うちの場合、父の保有していた不動産として実家(土地・建物)などがありました。
父の代に購入したので所有者は父になっているはずですが、あらためて登記簿を確認しました。
不動産登記事項証明書
不動産(土地・建物)の登記簿の内容を記載した「登記事項証明書」は、法務局で取得できます。
以前は当該の不動産を所轄する地域の法務局でしか取得できなかったようですが、電子化により最寄りの法務局やオンラインでも取得可能です。
そうそう。こうでなくちゃ。
窓口よりオンラインのほうが手数料が少し安いのですが、法務局へは過去記事「相続体験記(11) 法定相続情報証明制度」の手続きで何度か出向いたので、その時ついでに窓口で交付を受けました。
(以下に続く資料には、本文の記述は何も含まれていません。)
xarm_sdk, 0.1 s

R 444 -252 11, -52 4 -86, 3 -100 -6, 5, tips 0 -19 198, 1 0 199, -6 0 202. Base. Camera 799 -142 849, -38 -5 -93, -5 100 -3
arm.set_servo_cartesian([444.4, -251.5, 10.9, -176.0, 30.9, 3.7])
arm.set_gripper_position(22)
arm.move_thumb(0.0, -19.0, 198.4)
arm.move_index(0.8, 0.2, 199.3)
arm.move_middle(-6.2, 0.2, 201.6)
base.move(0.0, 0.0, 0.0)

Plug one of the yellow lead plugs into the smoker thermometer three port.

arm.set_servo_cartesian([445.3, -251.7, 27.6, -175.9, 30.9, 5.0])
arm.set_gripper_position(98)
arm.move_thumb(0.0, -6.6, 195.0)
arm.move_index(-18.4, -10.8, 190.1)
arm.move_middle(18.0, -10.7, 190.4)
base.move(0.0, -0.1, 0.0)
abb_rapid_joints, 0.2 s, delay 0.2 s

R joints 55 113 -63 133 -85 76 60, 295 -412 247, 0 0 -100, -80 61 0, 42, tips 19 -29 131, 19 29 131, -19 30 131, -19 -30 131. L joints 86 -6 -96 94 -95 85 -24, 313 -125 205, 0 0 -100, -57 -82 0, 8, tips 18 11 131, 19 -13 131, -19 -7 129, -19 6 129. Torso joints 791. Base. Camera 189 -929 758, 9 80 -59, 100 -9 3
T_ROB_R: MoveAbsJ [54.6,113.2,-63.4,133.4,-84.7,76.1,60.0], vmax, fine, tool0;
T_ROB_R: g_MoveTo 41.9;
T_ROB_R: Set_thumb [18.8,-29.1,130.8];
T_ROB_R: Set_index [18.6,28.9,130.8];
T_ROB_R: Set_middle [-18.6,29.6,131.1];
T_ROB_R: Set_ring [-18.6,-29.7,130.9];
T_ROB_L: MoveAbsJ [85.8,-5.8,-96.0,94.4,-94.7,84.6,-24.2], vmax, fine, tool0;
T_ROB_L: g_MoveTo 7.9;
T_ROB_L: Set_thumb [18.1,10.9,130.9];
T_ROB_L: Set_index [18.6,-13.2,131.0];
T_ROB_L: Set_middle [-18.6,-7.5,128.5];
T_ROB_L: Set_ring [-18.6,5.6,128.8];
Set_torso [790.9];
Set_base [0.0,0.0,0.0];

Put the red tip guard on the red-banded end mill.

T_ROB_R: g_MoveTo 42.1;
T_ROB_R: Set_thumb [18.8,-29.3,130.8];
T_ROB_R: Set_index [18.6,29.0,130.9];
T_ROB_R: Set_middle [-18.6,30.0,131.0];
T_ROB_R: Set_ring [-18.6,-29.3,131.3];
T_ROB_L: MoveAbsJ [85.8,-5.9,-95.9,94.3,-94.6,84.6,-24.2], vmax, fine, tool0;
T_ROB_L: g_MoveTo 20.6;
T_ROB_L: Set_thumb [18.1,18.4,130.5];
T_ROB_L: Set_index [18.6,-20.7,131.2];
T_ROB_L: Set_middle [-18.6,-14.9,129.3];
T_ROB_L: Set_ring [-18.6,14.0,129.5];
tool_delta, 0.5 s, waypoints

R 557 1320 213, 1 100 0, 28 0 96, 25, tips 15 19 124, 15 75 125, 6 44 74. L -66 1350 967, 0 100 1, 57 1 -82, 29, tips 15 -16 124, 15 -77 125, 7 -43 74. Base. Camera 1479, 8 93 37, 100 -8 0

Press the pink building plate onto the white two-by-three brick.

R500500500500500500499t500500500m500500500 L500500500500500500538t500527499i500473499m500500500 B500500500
登記簿は以下の見本のような形式で、不動産にかかわる情報が記載されています。
- 表題部
土地や建物の所在、面積、
建物の種類や構造・地番など - 権利部(甲区)
所有者の住所や氏名・取得日、
入手の経緯など - 権利部(乙区)
所有権以外の権利
(抵当権、地上権など) - 共同担保目録
抵当権が複数の不動産に設定されている場合の記載など
驚いたのが、これをだれでも取得できるということ。
こんなシビアな個人情報が書いてあるものをねえ…。
登記情報を確認したところ、実家の建物の所有者は父、土地は父と母の共有で、父の持分が5分の4、母の持分が5分の1でした。まあ両親は共働きでしたからね。
抵当権とか、ややこしそうなものはなかったので、そこはまあ安心。
うちの実家の場合、父の所有である建物と土地(5分の4)を、母が相続することになります。
固定資産税の納税通知書
毎年届く不動産の固定資産税の納税通知書は保管していましたが、じっくり確認したことはありませんでした。
よく見ると、土地・家屋の、所在地、地目/構造、地積/床面積、評価額などが記載されています。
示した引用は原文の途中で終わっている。